2011-07-15 16:54:34 by jdixon

I'm pleased to see so many people interested in the #monitoringsucks movement/campaign/whatever. My last post seemed to resonate with a lot of you out there. I'm excited to hear discussions surrounding APIs, command-line monitors, monitoring frameworks, etc. But I think a major thrust of my article was missed. It's not just that Nagios can be a pain in the ass, or that we need a modular monitoring system. What I'm trying to emphasize is that monolithic monitoring systems are bad and not suited for the task at hand.

Some very smart systems people (and developers) are trying to solve this problem in the open-source arena. Unfortunately, while they're attempting to diagnose and cure the problems in contemporary monitoring systems, they continue to architect big honking inflexible software projects. When I refer to "the Voltron of monitoring systems" I'm not talking about an enormous fucking automaton of monitoring, alerting and trending components. I mean that each component should exist independently of the others, with a stable data format and communications API. Any single component should be easily replaceable and deprecated. Authors should strive for competition because it makes the inclusive architecture that much stronger.

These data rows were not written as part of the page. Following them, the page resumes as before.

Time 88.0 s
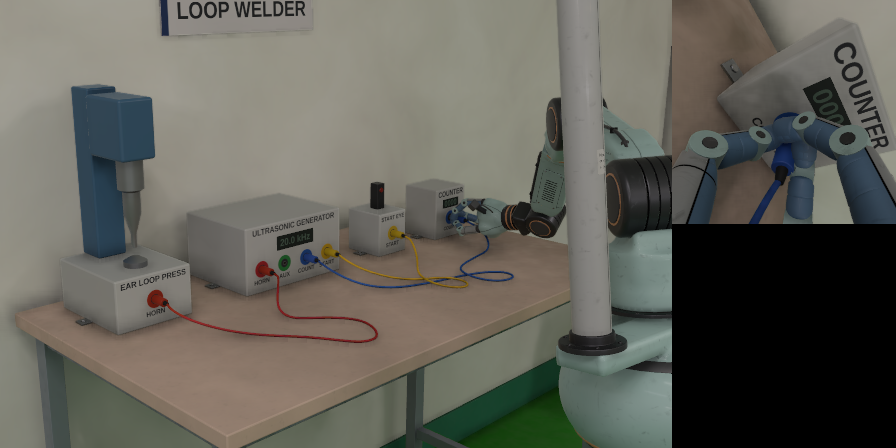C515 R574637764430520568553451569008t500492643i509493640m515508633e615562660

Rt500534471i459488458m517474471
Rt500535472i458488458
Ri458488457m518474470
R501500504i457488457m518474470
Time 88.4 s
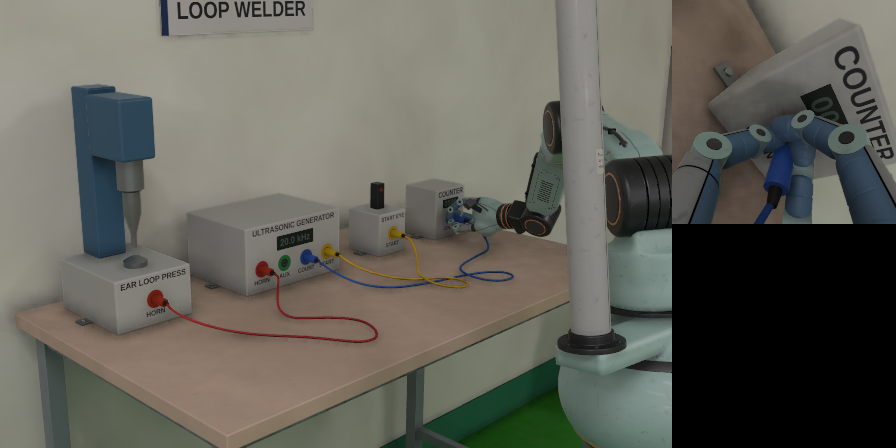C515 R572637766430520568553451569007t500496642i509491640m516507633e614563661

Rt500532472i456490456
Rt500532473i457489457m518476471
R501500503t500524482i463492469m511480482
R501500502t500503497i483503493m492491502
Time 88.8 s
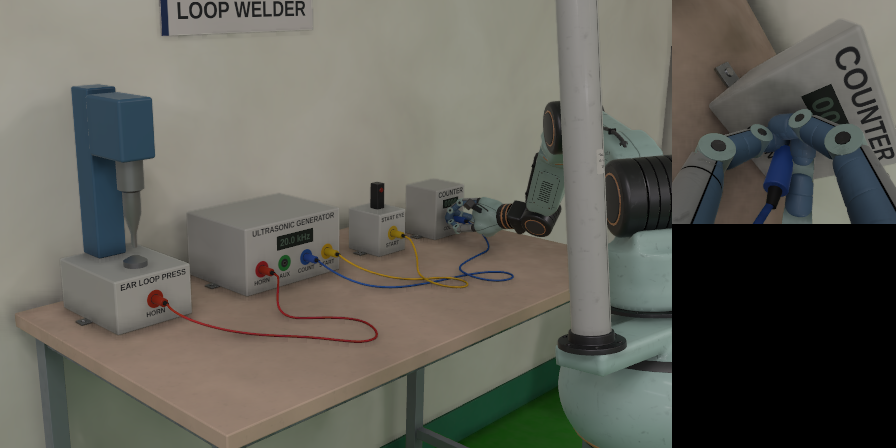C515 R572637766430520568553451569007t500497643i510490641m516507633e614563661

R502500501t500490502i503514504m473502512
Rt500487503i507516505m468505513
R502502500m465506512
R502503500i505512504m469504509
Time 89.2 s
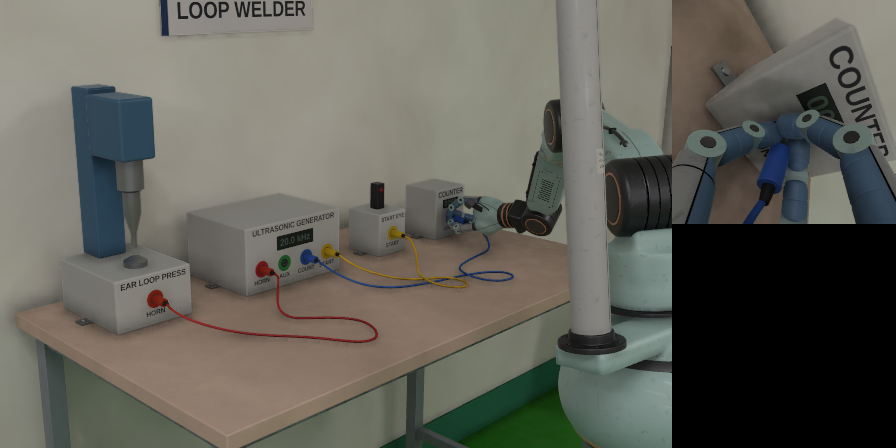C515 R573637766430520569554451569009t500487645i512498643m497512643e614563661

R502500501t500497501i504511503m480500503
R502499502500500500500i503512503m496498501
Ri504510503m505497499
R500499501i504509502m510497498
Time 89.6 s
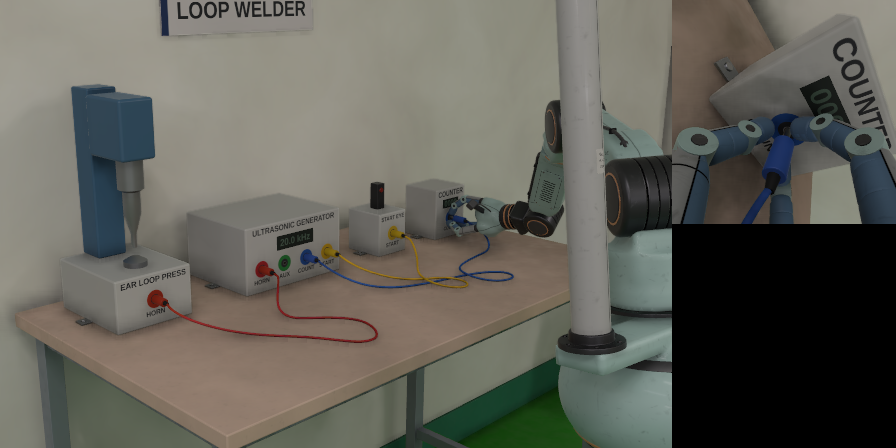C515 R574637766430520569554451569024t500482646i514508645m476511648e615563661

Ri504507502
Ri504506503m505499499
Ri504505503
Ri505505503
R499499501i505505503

Realistically I see one of three things happening over the next 12-18 months:

  1. A community forms around a reasonable set of defined components and begins cranking out useful bits. Over time we have what resembles a useful ecosphere of monitoring tools and users.
  2. Motivated developers continue to solve the issues affecting monitoring software, but in their own walled garden projects. We benefit from a larger pool of projects to choose from, but they all continue to suffer from NIH syndrome.
  3. I'm disregarded as a nutcase. Nothing changes and we continue to use the same crappy ubiquitous software.

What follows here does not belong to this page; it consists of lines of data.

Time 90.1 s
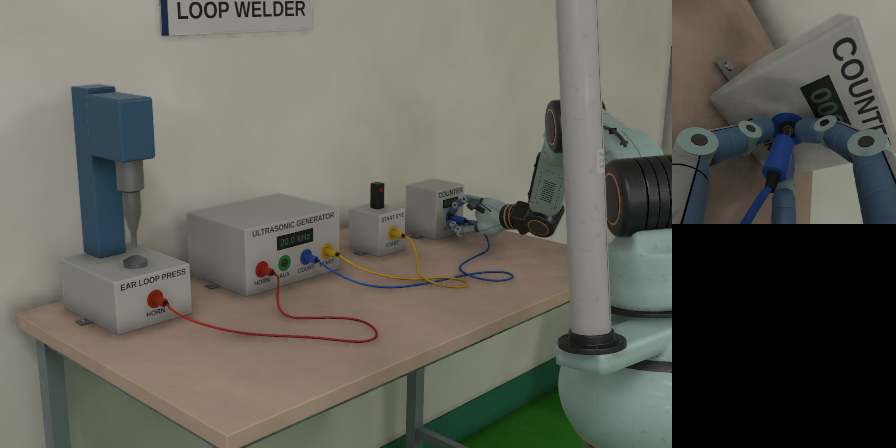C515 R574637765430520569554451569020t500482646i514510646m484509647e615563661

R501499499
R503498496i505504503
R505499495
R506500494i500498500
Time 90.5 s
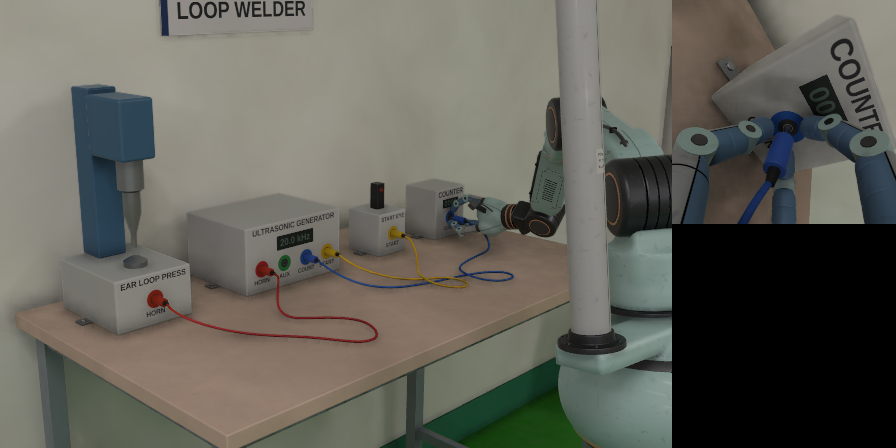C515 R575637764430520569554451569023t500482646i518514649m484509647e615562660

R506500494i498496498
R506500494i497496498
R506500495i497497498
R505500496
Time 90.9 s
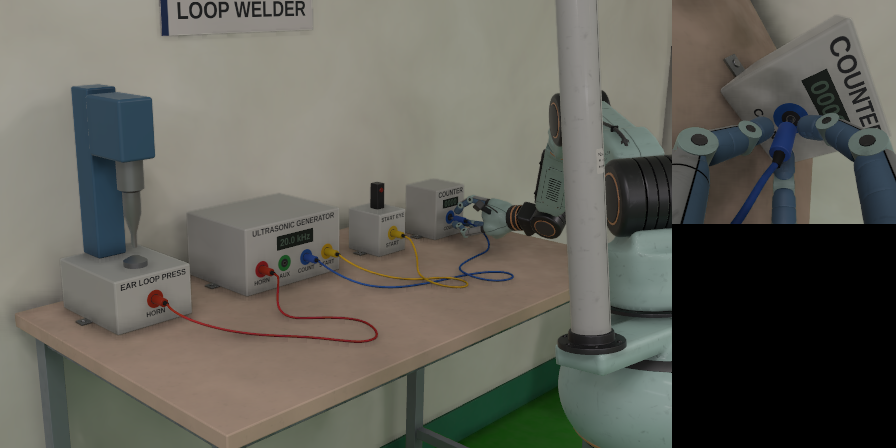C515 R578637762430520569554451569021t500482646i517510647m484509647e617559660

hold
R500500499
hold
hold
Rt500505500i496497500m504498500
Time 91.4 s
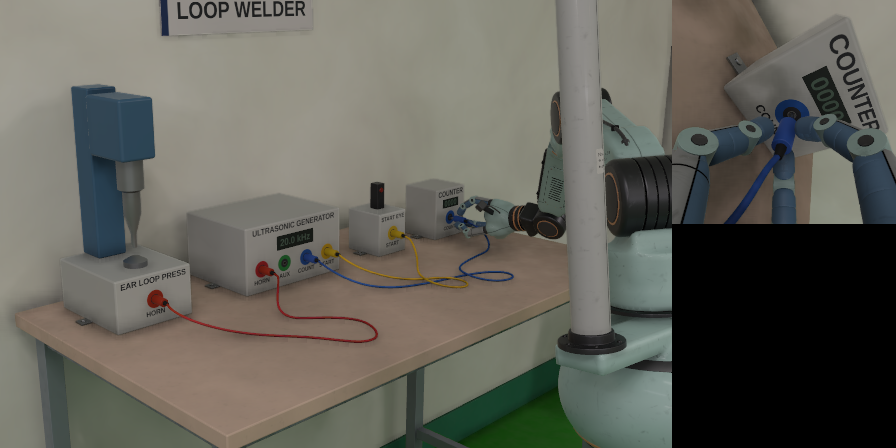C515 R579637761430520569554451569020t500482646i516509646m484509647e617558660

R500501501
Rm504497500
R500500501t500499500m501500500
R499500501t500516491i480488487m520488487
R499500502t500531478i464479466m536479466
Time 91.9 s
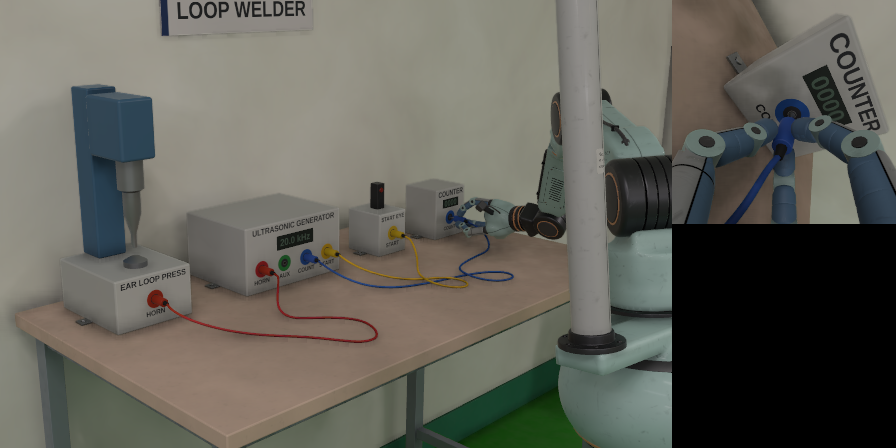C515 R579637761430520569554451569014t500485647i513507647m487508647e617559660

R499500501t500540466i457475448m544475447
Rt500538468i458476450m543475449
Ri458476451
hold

At this point I think the most likely outcome is a combination of numbers 1 and 2. It's hard for anyone to justify working on a disassociated component when the related components it needs to be useful might never be developed. On the other hand, if someone working on a monolithic project has the foresight to break up the bits into a true Service Oriented Architecture, then it would be feasible for external developers to fork individual units.

Monitoring Sucks. Do Something About It.

2011-07-07 23:45:30 by jdixon

For as long as I can remember, systems administrators have bitched about the state of monitoring. Now, depending on who you ask, you might get a half dozen (or more) answers as to what "monitoring" actually means. Monitoring is most commonly used as a casual catch-all term to describe one or more pieces of software that perform host and service monitoring and basic trending (graphs or charts). But in most cases, these complaints are targeted at software responsible for daily fault detection and notifications for IT shops and Web Operations. The usual whipping boy is Nagios, a popular open-source monitoring project that supports a universe of host and service checks, notifications, escalations and more.

Nagios has been the "lesser of all evils" for quite some time. Its cost (free), extensibility (high) and configuration flexibility have helped it achieve significant adoption levels across a variety of industries and range of business sizes, from small one-man web startups to Fortune 500 enterprises. It's been forked multiple times and is recognized by industry analysts as a force to be reckoned with. Regardless, those who use it, do so with a fair amount of hostility. Ask around and you're likely to find more users who stay with Nagios because it's "good enough" than those who actually like it. So why doesn't Nagios have more competition in the open-source marketplace? Largely because writing an entire monitoring system from scratch is an enormous undertaking. Ok, does that mean we should keep improving Nagios (or forking it... again)? Perhaps.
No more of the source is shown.